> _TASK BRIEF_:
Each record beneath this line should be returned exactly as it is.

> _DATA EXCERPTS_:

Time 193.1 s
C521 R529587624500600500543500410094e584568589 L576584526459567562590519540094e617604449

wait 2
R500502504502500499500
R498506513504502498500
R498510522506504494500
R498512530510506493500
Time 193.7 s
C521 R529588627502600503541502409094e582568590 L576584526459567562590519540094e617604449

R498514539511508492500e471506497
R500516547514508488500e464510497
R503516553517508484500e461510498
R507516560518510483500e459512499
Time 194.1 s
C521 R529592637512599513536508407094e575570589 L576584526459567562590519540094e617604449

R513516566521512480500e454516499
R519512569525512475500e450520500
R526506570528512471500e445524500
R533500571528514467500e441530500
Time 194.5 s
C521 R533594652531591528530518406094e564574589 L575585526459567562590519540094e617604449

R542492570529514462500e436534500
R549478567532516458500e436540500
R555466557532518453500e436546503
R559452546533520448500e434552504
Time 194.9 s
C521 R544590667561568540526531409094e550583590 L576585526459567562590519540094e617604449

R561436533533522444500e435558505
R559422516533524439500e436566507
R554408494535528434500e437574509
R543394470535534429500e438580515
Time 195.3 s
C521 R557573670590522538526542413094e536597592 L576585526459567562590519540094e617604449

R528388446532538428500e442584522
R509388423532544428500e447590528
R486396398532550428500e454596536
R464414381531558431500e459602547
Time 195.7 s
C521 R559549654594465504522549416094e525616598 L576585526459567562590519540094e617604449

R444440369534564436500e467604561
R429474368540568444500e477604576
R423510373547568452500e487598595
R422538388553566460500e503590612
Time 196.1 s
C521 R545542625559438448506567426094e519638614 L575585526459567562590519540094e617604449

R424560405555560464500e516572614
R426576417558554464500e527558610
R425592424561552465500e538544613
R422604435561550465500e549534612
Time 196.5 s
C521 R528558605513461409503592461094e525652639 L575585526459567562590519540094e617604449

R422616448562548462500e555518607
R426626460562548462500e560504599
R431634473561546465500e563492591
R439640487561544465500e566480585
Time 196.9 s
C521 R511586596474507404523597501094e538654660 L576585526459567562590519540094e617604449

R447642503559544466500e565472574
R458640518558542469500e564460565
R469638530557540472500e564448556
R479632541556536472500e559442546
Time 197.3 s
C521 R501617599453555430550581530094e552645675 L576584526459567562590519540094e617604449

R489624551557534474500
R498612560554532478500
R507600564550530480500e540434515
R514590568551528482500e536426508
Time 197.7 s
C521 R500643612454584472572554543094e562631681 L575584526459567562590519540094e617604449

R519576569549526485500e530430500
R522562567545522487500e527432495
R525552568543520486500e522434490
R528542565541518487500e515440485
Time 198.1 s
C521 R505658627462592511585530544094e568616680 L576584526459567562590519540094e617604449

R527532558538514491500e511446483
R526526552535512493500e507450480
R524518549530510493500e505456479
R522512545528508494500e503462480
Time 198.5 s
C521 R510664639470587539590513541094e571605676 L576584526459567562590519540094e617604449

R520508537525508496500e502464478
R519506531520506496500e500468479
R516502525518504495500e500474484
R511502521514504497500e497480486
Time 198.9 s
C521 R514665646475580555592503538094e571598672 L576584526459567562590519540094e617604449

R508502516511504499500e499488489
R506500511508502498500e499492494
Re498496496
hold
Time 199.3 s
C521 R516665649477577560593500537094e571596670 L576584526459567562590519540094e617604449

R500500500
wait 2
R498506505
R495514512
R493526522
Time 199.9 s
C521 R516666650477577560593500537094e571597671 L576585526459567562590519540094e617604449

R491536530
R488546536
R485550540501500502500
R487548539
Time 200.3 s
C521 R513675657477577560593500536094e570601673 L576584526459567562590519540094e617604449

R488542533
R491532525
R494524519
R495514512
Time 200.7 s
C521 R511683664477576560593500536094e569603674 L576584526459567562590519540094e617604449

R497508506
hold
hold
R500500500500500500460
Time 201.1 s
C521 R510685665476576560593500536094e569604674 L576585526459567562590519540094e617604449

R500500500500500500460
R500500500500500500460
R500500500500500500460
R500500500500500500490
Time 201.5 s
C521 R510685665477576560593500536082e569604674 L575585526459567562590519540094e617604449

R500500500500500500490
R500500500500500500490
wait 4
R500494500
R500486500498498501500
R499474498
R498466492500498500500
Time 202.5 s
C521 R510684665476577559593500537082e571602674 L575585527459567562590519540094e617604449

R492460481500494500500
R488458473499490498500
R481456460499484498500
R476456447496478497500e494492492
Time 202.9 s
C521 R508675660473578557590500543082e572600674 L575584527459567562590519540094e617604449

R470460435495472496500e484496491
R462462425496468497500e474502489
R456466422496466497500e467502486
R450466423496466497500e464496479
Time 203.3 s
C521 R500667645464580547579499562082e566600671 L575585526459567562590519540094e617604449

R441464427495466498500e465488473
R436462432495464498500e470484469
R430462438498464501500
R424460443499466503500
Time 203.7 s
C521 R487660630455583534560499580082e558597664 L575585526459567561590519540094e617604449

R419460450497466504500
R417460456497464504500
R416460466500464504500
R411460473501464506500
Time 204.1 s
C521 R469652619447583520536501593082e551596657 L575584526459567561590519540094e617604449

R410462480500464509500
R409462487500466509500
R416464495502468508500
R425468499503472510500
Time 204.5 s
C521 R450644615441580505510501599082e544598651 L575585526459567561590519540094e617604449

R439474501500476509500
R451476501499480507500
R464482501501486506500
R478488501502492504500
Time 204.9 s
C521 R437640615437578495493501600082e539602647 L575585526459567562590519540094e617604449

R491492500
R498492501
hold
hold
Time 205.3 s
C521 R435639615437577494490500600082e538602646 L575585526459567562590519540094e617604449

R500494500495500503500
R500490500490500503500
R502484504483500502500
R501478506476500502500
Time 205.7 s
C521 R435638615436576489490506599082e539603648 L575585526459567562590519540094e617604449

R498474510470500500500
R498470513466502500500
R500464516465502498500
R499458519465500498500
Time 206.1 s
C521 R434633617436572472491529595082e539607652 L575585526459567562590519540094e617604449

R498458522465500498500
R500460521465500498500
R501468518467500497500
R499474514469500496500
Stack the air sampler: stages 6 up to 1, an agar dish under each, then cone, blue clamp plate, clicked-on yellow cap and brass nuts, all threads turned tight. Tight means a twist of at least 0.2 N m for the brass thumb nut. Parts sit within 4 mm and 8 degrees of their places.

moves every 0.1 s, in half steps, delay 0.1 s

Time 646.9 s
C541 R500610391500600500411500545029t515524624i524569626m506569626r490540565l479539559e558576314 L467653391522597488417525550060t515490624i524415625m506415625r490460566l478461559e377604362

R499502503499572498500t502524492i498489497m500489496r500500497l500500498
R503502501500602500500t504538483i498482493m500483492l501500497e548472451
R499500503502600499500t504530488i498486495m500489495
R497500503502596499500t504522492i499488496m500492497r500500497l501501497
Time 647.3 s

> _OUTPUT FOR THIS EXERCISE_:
Time 193.1 s
C521 R529587624500600500543500410094e584568589 L576584526459567562590519540094e617604449

wait 2
R500502504502500499500
R498506513504502498500
R498510522506504494500
R498512530510506493500
Time 193.7 s
C521 R529588627502600503541502409094e582568590 L576584526459567562590519540094e617604449

R498514539511508492500e471506497
R500516547514508488500e464510497
R503516553517508484500e461510498
R507516560518510483500e459512499
Time 194.1 s
C521 R529592637512599513536508407094e575570589 L576584526459567562590519540094e617604449

R513516566521512480500e454516499
R519512569525512475500e450520500
R526506570528512471500e445524500
R533500571528514467500e441530500
Time 194.5 s
C521 R533594652531591528530518406094e564574589 L575585526459567562590519540094e617604449

R542492570529514462500e436534500
R549478567532516458500e436540500
R555466557532518453500e436546503
R559452546533520448500e434552504
Time 194.9 s
C521 R544590667561568540526531409094e550583590 L576585526459567562590519540094e617604449

R561436533533522444500e435558505
R559422516533524439500e436566507
R554408494535528434500e437574509
R543394470535534429500e438580515
Time 195.3 s
C521 R557573670590522538526542413094e536597592 L576585526459567562590519540094e617604449

R528388446532538428500e442584522
R509388423532544428500e447590528
R486396398532550428500e454596536
R464414381531558431500e459602547
Time 195.7 s
C521 R559549654594465504522549416094e525616598 L576585526459567562590519540094e617604449

R444440369534564436500e467604561
R429474368540568444500e477604576
R423510373547568452500e487598595
R422538388553566460500e503590612
Time 196.1 s
C521 R545542625559438448506567426094e519638614 L575585526459567562590519540094e617604449

R424560405555560464500e516572614
R426576417558554464500e527558610
R425592424561552465500e538544613
R422604435561550465500e549534612
Time 196.5 s
C521 R528558605513461409503592461094e525652639 L575585526459567562590519540094e617604449

R422616448562548462500e555518607
R426626460562548462500e560504599
R431634473561546465500e563492591
R439640487561544465500e566480585
Time 196.9 s
C521 R511586596474507404523597501094e538654660 L576585526459567562590519540094e617604449

R447642503559544466500e565472574
R458640518558542469500e564460565
R469638530557540472500e564448556
R479632541556536472500e559442546
Time 197.3 s
C521 R501617599453555430550581530094e552645675 L576584526459567562590519540094e617604449

R489624551557534474500
R498612560554532478500
R507600564550530480500e540434515
R514590568551528482500e536426508
Time 197.7 s
C521 R500643612454584472572554543094e562631681 L575584526459567562590519540094e617604449

R519576569549526485500e530430500
R522562567545522487500e527432495
R525552568543520486500e522434490
R528542565541518487500e515440485
Time 198.1 s
C521 R505658627462592511585530544094e568616680 L576584526459567562590519540094e617604449

R527532558538514491500e511446483
R526526552535512493500e507450480
R524518549530510493500e505456479
R522512545528508494500e503462480
Time 198.5 s
C521 R510664639470587539590513541094e571605676 L576584526459567562590519540094e617604449

R520508537525508496500e502464478
R519506531520506496500e500468479
R516502525518504495500e500474484
R511502521514504497500e497480486
Time 198.9 s
C521 R514665646475580555592503538094e571598672 L576584526459567562590519540094e617604449

R508502516511504499500e499488489
R506500511508502498500e499492494
Re498496496
hold
Time 199.3 s
C521 R516665649477577560593500537094e571596670 L576584526459567562590519540094e617604449

R500500500
wait 2
R498506505
R495514512
R493526522
Time 199.9 s
C521 R516666650477577560593500537094e571597671 L576585526459567562590519540094e617604449

R491536530
R488546536
R485550540501500502500
R487548539
Time 200.3 s
C521 R513675657477577560593500536094e570601673 L576584526459567562590519540094e617604449

R488542533
R491532525
R494524519
R495514512
Time 200.7 s
C521 R511683664477576560593500536094e569603674 L576584526459567562590519540094e617604449

R497508506
hold
hold
R500500500500500500460
Time 201.1 s
C521 R510685665476576560593500536094e569604674 L576585526459567562590519540094e617604449

R500500500500500500460
R500500500500500500460
R500500500500500500460
R500500500500500500490
Time 201.5 s
C521 R510685665477576560593500536082e569604674 L575585526459567562590519540094e617604449

R500500500500500500490
R500500500500500500490
wait 4
R500494500
R500486500498498501500
R499474498
R498466492500498500500
Time 202.5 s
C521 R510684665476577559593500537082e571602674 L575585527459567562590519540094e617604449

R492460481500494500500
R488458473499490498500
R481456460499484498500
R476456447496478497500e494492492
Time 202.9 s
C521 R508675660473578557590500543082e572600674 L575584527459567562590519540094e617604449

R470460435495472496500e484496491
R462462425496468497500e474502489
R456466422496466497500e467502486
R450466423496466497500e464496479
Time 203.3 s
C521 R500667645464580547579499562082e566600671 L575585526459567562590519540094e617604449

R441464427495466498500e465488473
R436462432495464498500e470484469
R430462438498464501500
R424460443499466503500
Time 203.7 s
C521 R487660630455583534560499580082e558597664 L575585526459567561590519540094e617604449

R419460450497466504500
R417460456497464504500
R416460466500464504500
R411460473501464506500
Time 204.1 s
C521 R469652619447583520536501593082e551596657 L575584526459567561590519540094e617604449

R410462480500464509500
R409462487500466509500
R416464495502468508500
R425468499503472510500
Time 204.5 s
C521 R450644615441580505510501599082e544598651 L575585526459567561590519540094e617604449

R439474501500476509500
R451476501499480507500
R464482501501486506500
R478488501502492504500
Time 204.9 s
C521 R437640615437578495493501600082e539602647 L575585526459567562590519540094e617604449

R491492500
R498492501
hold
hold
Time 205.3 s
C521 R435639615437577494490500600082e538602646 L575585526459567562590519540094e617604449

R500494500495500503500
R500490500490500503500
R502484504483500502500
R501478506476500502500
Time 205.7 s
C521 R435638615436576489490506599082e539603648 L575585526459567562590519540094e617604449

R498474510470500500500
R498470513466502500500
R500464516465502498500
R499458519465500498500
Time 206.1 s
C521 R434633617436572472491529595082e539607652 L575585526459567562590519540094e617604449

R498458522465500498500
R500460521465500498500
R501468518467500497500
R499474514469500496500
Stack the air sampler: stages 6 up to 1, an agar dish under each, then cone, blue clamp plate, clicked-on yellow cap and brass nuts, all threads turned tight. Tight means a twist of at least 0.2 N m for the brass thumb nut. Parts sit within 4 mm and 8 degrees of their places.

moves every 0.1 s, in half steps, delay 0.1 s

Time 646.9 s
C541 R500610391500600500411500545029t515524624i524569626m506569626r490540565l479539559e558576314 L467653391522597488417525550060t515490624i524415625m506415625r490460566l478461559e377604362

R499502503499572498500t502524492i498489497m500489496r500500497l500500498
R503502501500602500500t504538483i498482493m500483492l501500497e548472451
R499500503502600499500t504530488i498486495m500489495
R497500503502596499500t504522492i499488496m500492497r500500497l501501497
Time 647.3 s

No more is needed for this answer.